さて、私が仮にSCEの社長だとしたら、PS3関連事業について以下の案を検討する。

  1. 端末としてのPS3は、一般に販売しない。すべて、データセンターに置き、SCEが管理する。

  2. ユーザーが購入するのはハードウェアではなく、ハードウェアをリモートから利用する権利である。

  3. ユーザーが3万円支払うと、データセンターにPS3が1台確保され、それをリモートから いつでも利用することができる。あるいは、 月額利用料金制とし、10GFLOPSあたり100円/月 といったプランを選んだり、選択式や友達と共有を許す方式にしてもいいかもしれない。

  4. データセンター内には10Gbpsイーサネットが完備され、PS3同士を連結する。

  5. つまり、SCEはPS3をノードとしてもつ、1個のスーパーコンピューターを製作することになる。

  6. データセンターにはGyaoの数倍の能力をもつ回線を用意し、 世界全体にファイバーを張り巡らせてハイデフ映像を好きなだけ送信できる体制を整える。

  7. データセンターの名称は当然、 PlayStationMatrix (PSM)である。

  8. データセンターに対して、SONYのハイデフテレビ、携帯電話、PSP、PS2、VAIOを通して、 いつでもワンタッチで接続でき、PS3が生成する映像を見たり操作ができるようにする。 PS3の映像をそのまま垂れ流し、PSPコントローラーの入力をそのままPS3に流し込む。

  9. SONYのビデオカメラからはワンタッチでPSMに対して映像を送ることができる。 PSMは世界中から集まってくる映像を処理する、世界全体に対するの映像プロセッサとして機能する。

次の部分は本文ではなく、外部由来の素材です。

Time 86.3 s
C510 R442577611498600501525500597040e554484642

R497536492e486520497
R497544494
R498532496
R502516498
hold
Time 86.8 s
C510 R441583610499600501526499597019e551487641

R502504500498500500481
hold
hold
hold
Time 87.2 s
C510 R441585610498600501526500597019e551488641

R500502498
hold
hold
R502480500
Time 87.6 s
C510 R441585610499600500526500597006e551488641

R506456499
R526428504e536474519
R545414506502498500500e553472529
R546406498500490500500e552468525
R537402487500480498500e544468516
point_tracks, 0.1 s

  10. データセンターに置かれているPS3は、基本的にCPUとメモリと10GbEのNIC1個しか持っていない。 電源ユニットやHDDは共有するから不要。筐体、DVDユニット、DA変換器、 コントローラー、メモリカード、ファンは不要。丈夫に作る必要もないし、熱対策も、 端末のときより壊れやすくてもよい。いつでも交換できるから。防滴も、防塵も、耐衝撃も必要ない。 さらに筐体デザインも必要ない。おそらくグリッド構築専用の基盤デザインになり、 1チップあたりの構成コストは劇的に下がる。 流通コストもいらない。組み立ても最小限で済む。 ほかにもソフトウェアのディスクを製造する設備も必要なくなる。

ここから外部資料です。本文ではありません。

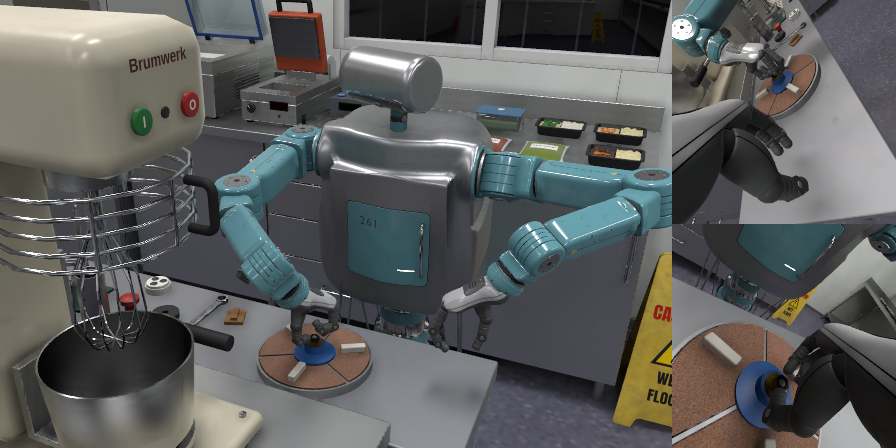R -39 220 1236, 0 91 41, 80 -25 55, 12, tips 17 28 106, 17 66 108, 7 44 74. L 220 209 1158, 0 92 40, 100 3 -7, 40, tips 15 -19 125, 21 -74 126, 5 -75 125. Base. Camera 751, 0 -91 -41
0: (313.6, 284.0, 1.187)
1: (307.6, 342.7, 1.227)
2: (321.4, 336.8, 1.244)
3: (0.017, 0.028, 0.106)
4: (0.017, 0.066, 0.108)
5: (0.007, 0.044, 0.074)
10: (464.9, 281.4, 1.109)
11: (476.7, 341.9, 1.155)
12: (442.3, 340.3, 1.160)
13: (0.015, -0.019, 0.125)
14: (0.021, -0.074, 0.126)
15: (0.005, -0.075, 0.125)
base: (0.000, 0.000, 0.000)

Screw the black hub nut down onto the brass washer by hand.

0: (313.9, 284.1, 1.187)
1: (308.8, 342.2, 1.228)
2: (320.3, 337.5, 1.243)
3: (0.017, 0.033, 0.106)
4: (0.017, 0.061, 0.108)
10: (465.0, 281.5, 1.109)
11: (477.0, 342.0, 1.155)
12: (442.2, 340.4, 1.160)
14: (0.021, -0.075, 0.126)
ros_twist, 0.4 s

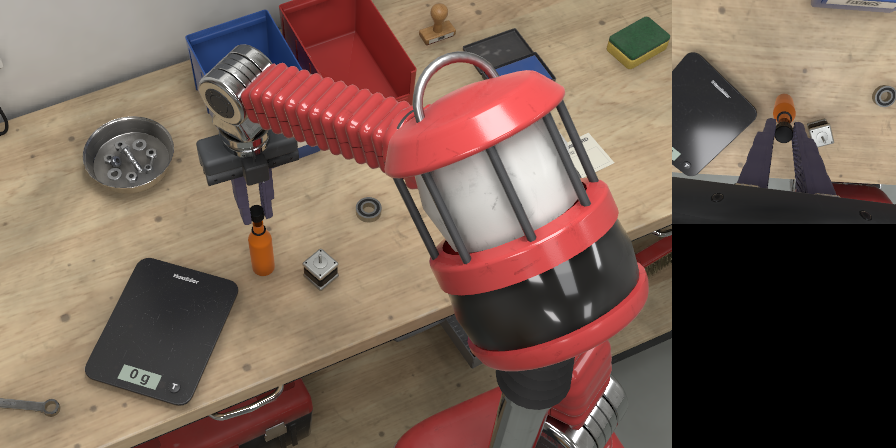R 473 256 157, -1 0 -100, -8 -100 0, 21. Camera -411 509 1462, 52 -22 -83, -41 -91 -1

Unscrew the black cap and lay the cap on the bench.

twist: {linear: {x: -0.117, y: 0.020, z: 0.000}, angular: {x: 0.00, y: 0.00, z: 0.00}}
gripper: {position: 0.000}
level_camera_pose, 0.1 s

  11. 電気がたくさん必要になるが、それははてなみたいに風でまかなう。 電源アダプターが電力を無駄にしなくなる。送電する距離が減るから効率が上がる。

  12. プロセッサの空き時間は、気象シミュレーションや流体シミュレーションに割当てて、 大学や自動車会社、検索エンジン企業、映画会社などに販売する。

  13. 「昼は仕事場からVAIO経由でPSMを使い、 通勤中はPSPからPSMを使い、夜はPS2やwiiからPSMを使う」というスタイルを確立させる。

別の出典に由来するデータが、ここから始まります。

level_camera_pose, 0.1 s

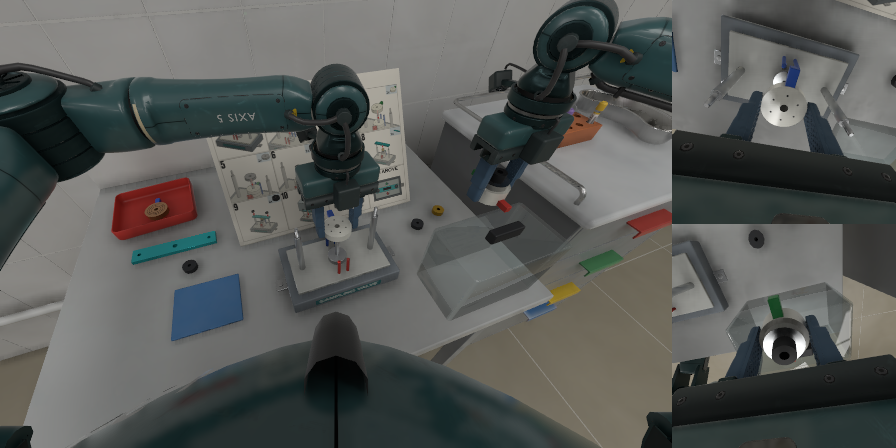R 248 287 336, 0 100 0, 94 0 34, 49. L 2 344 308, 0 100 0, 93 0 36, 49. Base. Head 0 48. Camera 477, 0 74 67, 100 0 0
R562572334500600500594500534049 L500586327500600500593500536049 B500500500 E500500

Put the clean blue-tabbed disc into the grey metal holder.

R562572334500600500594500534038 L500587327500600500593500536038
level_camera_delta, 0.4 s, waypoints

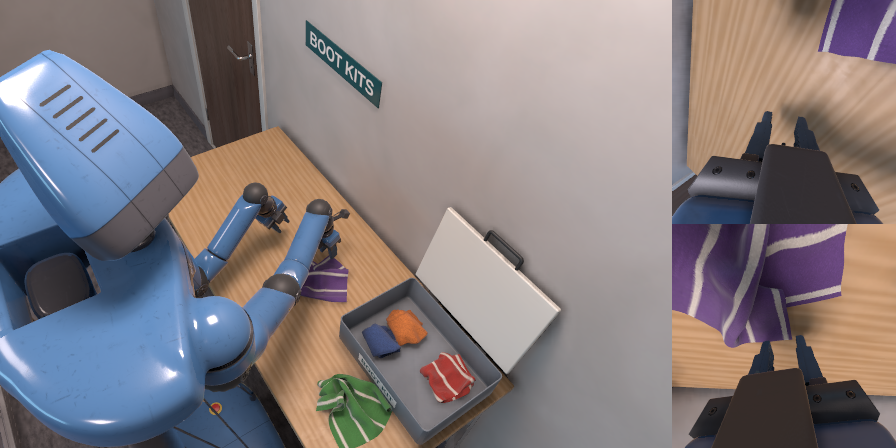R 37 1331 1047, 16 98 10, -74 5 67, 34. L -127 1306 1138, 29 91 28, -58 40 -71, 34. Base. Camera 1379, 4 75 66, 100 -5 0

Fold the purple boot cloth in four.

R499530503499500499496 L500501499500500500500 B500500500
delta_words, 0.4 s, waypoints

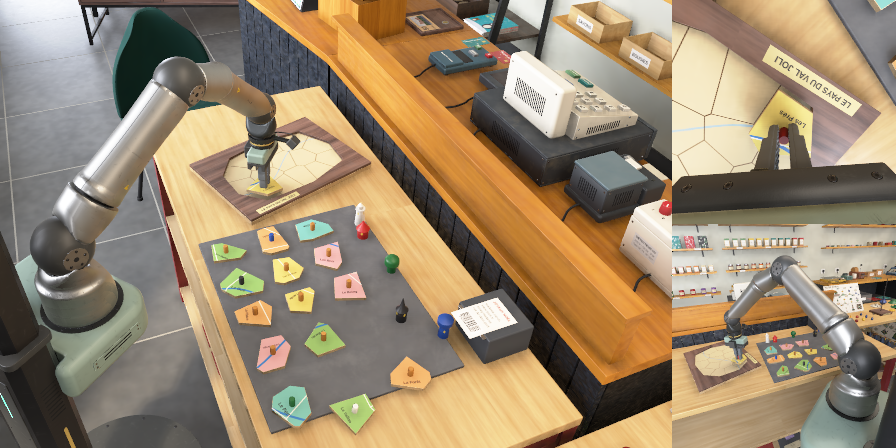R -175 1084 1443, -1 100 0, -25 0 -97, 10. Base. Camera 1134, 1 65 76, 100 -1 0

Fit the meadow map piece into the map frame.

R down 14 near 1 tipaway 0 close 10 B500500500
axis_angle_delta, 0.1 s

  14. PS3用のLinuxディストリビューションを載せ、アプリ開発環境をユーザーに公開する。

  15. レスポンスを維持するため、世界の数カ所にデータセンターを分散配置する。 たとえば、30fpsはゆずれないとすると日本には2カ所必要。

  16. ローエンドゲームを遊ぶ場合は、1チップで複数アプリケーションをホストしコストダウンする。